On December 3, 2004 Alfonso Marin had just dropped off co-workers at their construction site when he was standing behind his parked van at 172nd Street and Broadway in upper Manhattan and an SUV smashed into him, pinning his left leg against the van and crushing his femur.
Marin, then 40 years old, was rushed to the local hospital with a cold, pulseless leg and was diagnosed with severe trauma and massive degloving to his left lower extremity with multiple comminuted segmented fractures, a complete transection of the bone and lacerated blood vessels, including the major artery and vein, causing extensive blood loss.

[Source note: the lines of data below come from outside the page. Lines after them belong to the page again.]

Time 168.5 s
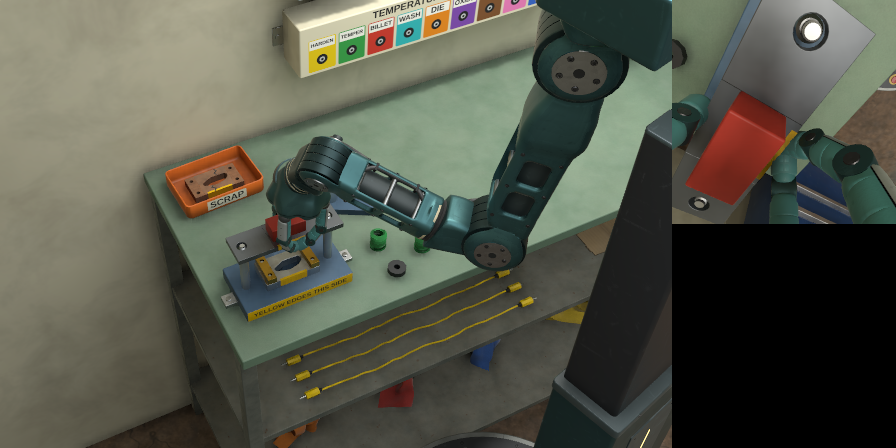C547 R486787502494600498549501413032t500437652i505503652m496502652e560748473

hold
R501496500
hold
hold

In the operating room, doctors initially placed an external fixation device on the femur. Then, they performed a revascularization procedure (to try to restore blood flow to the lower leg) and a fasciotomy (to relieve swelling and help blood travel into the vessels toward the foot). Finally, though, after several hours, Marin’s leg was surgically amputated above the knee.
Marin sued the driver who hit him and recovered his full policy limits of $100,000. He then sued the hospital and the doctors (employed by the hospital) claiming that they prematurely abandoned their attempts to save his leg and should not have amputated it.

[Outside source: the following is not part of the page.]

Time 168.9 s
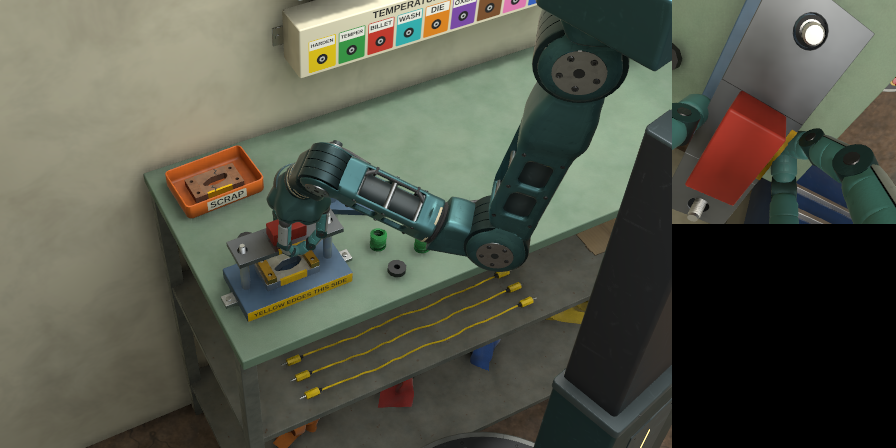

A Manhattan jury concluded that the vascular surgeon had departed from accepted medical practice when he decided that no sufficient measures would control plaintiff’s bleeding in his leg and proceeded with the amputation. The orthopedic surgeon was exonerated.
The jury then awarded plaintiff pain and suffering damages in the sum of $6,000,000 ($2,000,000 past – nine years, $4,000,000 future – 30 years).
In Marin v. New York City Health & Hosps. Corp. (1st Dept. 2016), both the liability and damages verdicts have been affirmed.
Defendants argued that due to the car crash plaintiff’s leg was already partially amputated when he arrived at the hospital and that heroic efforts to save the leg were made in the operating room but the leg was nonviable and could not be salvaged. That position was refuted by plaintiff’s experts who opined that plaintiff would have had a substantial chance (30-40%) of saving the leg if a Fogarty catheter had been used to reestablish circulation.
As to damages, defendants argued (unsuccessfully) that:
- the trial judge improperly denied their request to have the jury apportion liability with the SUV driver (which, they contended, would have resulted in a complete or at least substantial reduction of the percentage of fault and thus the amount of damages they had to pay) and
- the award was excessive because plaintiff would unquestionably have had significant permanent injuries regardless of any malpractice since his leg was crushed and “functionally amputated” from the impact.
Plaintiff conceded that his damages should be “less than an identically situated plaintiff whose entire injury was caused by the party-defendant” but argued, successfully, that the jury’s award was proper because the judge correctly charged the jurors that plaintiff “should be compensated only to the extent that [the jurors] find his condition was made worse” and not “for damage done to the leg prior to his arrival [at] the hospital.”
Here are the injury details:
- above-the-knee amputation of left leg
- placement of five prosthetic legs to date (with several more needed in the future)
- shrinking stump and ulcers
- constant “phantom” pain (despite prescription pain medications)
- worsening prognosis as to ability to ambulate leading to wheelchair confinement in the future
Inside Information:
- Plaintiff could not return to any type of construction work but was able to earn money by selling ices from a cart in the summer and churros in the winter.
- The jury heard from life care plan experts for both sides and awarded economic damages in the sum of $1,652,755 for future medical and psychological care, medications, equipment and supplies, and physical therapy.
- The vascular surgeon who was found liable testified that he had used the Fogarty catheter; however, there was no mention of the catheter in the medical records. Plaintiff’s trial counsel, Ryan Asher, stated in his closing argument that it was an “incredible moment” when one of the defendant’s experts testified that in his opinion the catheter had not been used.